Hey Chuckie, A question…One challenge we in the Northwest face is trying to keep the benefits of the camp training volume when we return home to lousy weather and our time consuming daily routines. Is there a general guideline as to how much subsequent training is necessary to maintain the benefits from the volume last week, and what would that look like? So…if I come home from a 31 hour week…Get about 7-10 in on the subsequent rest week, then try to get my usual 12+ in the next 2 months…. Will I keep the fitness? My hypothesis is that I’ll lose some endurance, as I’ll again have to focus on more intensity with the time crunch…. But what if I can still get in a 5-6 hour bike ride once a week? Thanks, Thomas.

Hola Thomas,
Good question...

It's really a personal thing, of course, deciding just how much rest to take. More importantly, what matters is just how much rest is needed. Again, it depends on the individual. There are certain things that apply though...

1) Complete inactivity is a no-no. It's important to keep moving on most days following a big-effort week, just as it is on most days...period. So, if you're going to sit around, be sure to limit it to two days during the follow-up week and spread those two days out with some "go-through-the-motions" type of days. Exercise needn't be hard of course, but it needs, quite honestly, to "be". Get out there and move! I generally advise for athletes to limit impact (running) (even after a big cycling week, as camp was) and focus more on swimming/flopping, aqua-jogging (fun!) and light spins or even, God forbid, the Elliptical machine.

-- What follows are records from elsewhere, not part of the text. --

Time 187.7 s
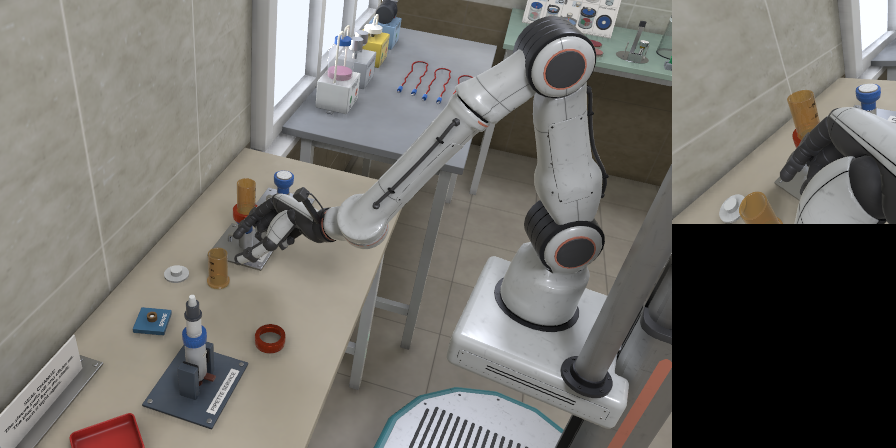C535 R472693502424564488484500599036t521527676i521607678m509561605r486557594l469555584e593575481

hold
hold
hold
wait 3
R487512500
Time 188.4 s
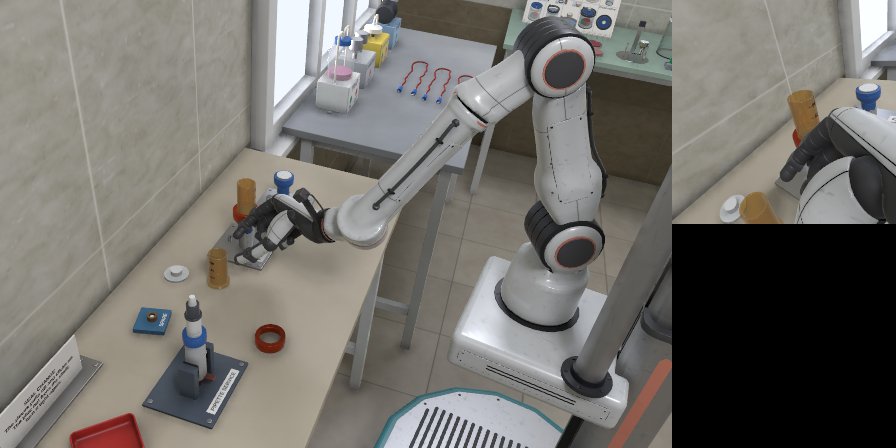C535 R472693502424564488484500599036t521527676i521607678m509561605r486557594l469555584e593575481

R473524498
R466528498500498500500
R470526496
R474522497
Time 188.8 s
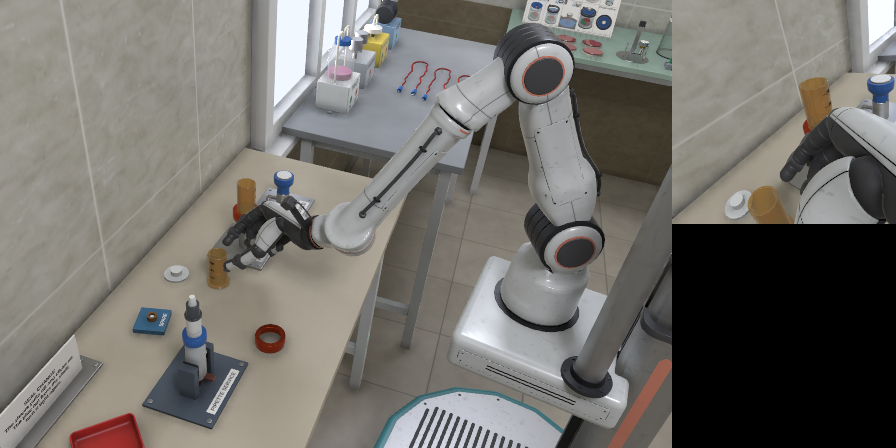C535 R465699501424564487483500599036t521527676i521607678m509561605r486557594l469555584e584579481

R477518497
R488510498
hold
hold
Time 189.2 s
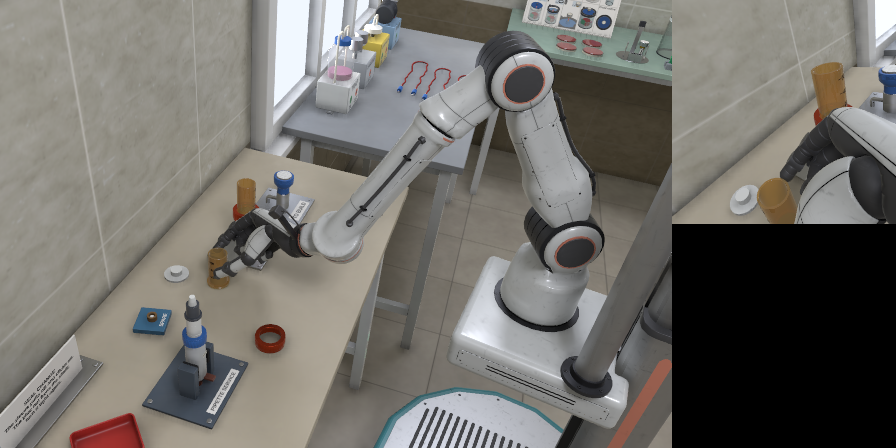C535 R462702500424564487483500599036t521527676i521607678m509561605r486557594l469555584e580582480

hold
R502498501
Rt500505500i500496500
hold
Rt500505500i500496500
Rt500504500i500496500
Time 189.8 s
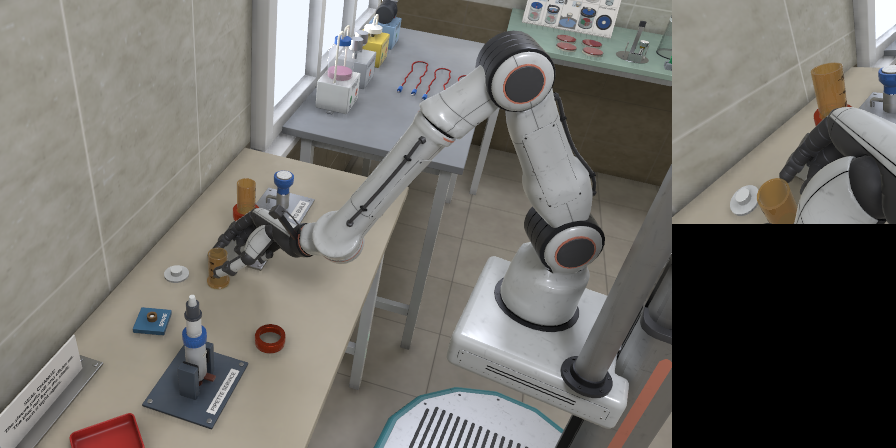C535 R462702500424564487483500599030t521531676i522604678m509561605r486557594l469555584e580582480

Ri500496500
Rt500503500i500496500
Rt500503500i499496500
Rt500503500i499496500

Weight-lifting is out since the immune system is way too suppressed to deal with any such stress, not to mention the exponential risk of surrounding yourself with strange people and their strange germs at that time; it's not the time for it.

2) Hydration has to increase, just as the metabolism has. Of course, along with it, so too does sodium intake and caloric intake. An athlete should try harder than normal to eat (and drink) their best (i.e., foods that were recently alive) after big training loads. Beer or wine won't cut it. Track your body weight and don't let it fluctuate all over the place.

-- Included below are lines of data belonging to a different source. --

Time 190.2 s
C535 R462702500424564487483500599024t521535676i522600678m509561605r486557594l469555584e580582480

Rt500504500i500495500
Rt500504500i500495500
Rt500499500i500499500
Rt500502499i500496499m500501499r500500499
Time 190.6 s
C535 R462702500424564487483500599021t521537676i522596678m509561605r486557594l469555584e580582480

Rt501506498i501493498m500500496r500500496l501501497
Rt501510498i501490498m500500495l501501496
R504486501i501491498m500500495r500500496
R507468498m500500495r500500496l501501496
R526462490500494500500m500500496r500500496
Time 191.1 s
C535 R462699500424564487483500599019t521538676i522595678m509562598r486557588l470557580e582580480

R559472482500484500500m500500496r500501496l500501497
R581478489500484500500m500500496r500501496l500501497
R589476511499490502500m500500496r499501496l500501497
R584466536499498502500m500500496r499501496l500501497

3) Don't be afraid to do less than what a "normal" rest week might have had you doing. I always preach that during times of big training (base period, etc) that "more is better" because it's pretty much proven to be true. But to counteract that, I also always tell athletes that during rest periods that "less is best" and I'm seeing that it works too. Real rest, however, still means referring to the points mentioned in Number 1 above, along with anything that can hasten recovery. This, by the way, is the real secret...if any secrets in triathlon training exist. In fact, of all the insider "secrets" speeding recovery is numero uno. This is what I continually harp to the pros I guide. If they want to speed their development or lengthen their career, true recovery is where it will happen, not by training more or harder. Thus the hyperbaric chamber, massage, IVs, aqua-jogging, hot/cold baths, some "Chuckie V seceret methods", etc.

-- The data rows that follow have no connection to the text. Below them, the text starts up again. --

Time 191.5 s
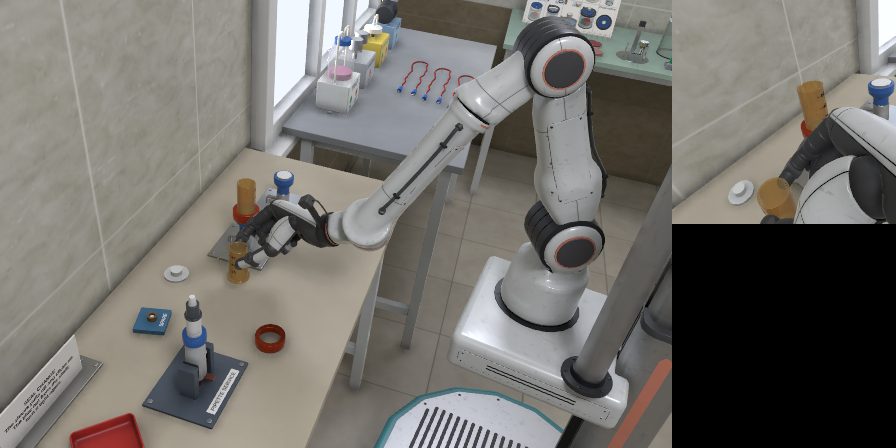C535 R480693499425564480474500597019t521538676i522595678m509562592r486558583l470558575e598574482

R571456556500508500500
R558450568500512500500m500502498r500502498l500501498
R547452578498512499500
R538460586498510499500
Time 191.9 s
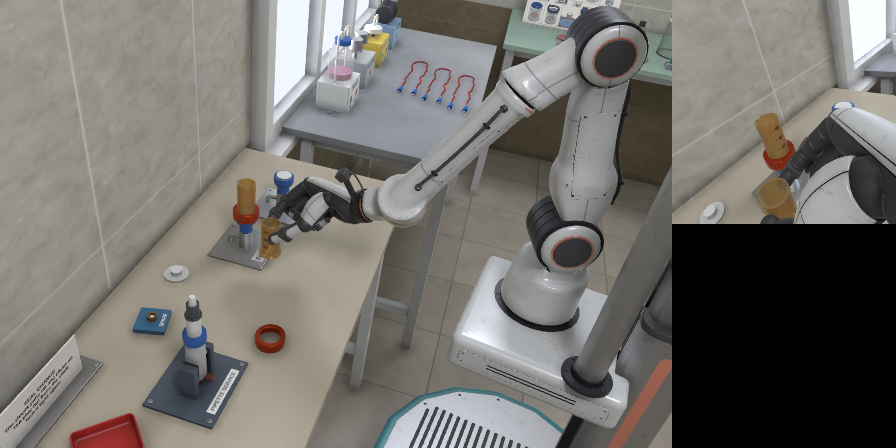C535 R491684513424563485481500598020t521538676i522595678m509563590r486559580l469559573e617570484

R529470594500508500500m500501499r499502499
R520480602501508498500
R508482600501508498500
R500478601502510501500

So go get out there and move your legs, albeit lightly. Next weekend you can ramp it up again, if you see that you're getting antsy again and feeling rested. A simple ramp test or two will also tell you whether or not you're rested. Whatever you do, don't miss more than a week to ten days of doing your long runs. This is the one bout you can't get back quite so easily, so don't give it away.

Anyway, the short answer is this: will you keep your fitness? Yes. You will even be able to build on it, which is what big training followed by recovery does. Just find time in the future for another big week of training when it's needed most.

Friday, March 27, 2009

A (Leg) Warm(er) Welcoming

I needed to do laundry straight after my ride, so I'd have something to wear during the following morning's workout. As is typical fashion (no pun intended) I'd left it to the last possible minute. My laundry hamper---a "borrowed" pushcart from Safeway---was overflowing and smelled as though a roadkilled raccoon had sought refuge in it.

As I always do, I stripped down to the bare minimum and threw just about everything I had been wearing into the magical machine, then turned it to the hottest water setting it would allow for ("boil") and tossed in some non-scented, biodegradable, hypoallergenic detergent and went about the rest of my post-ride duties: cleaning my bike before hanging it up for the day. I didn't think much of it, to walk around the garage in nothing but leg warmers and my bike helmet, as I've always done it this way. But then I didn't expect the neighbors to swing by and say hi for only the second time ever.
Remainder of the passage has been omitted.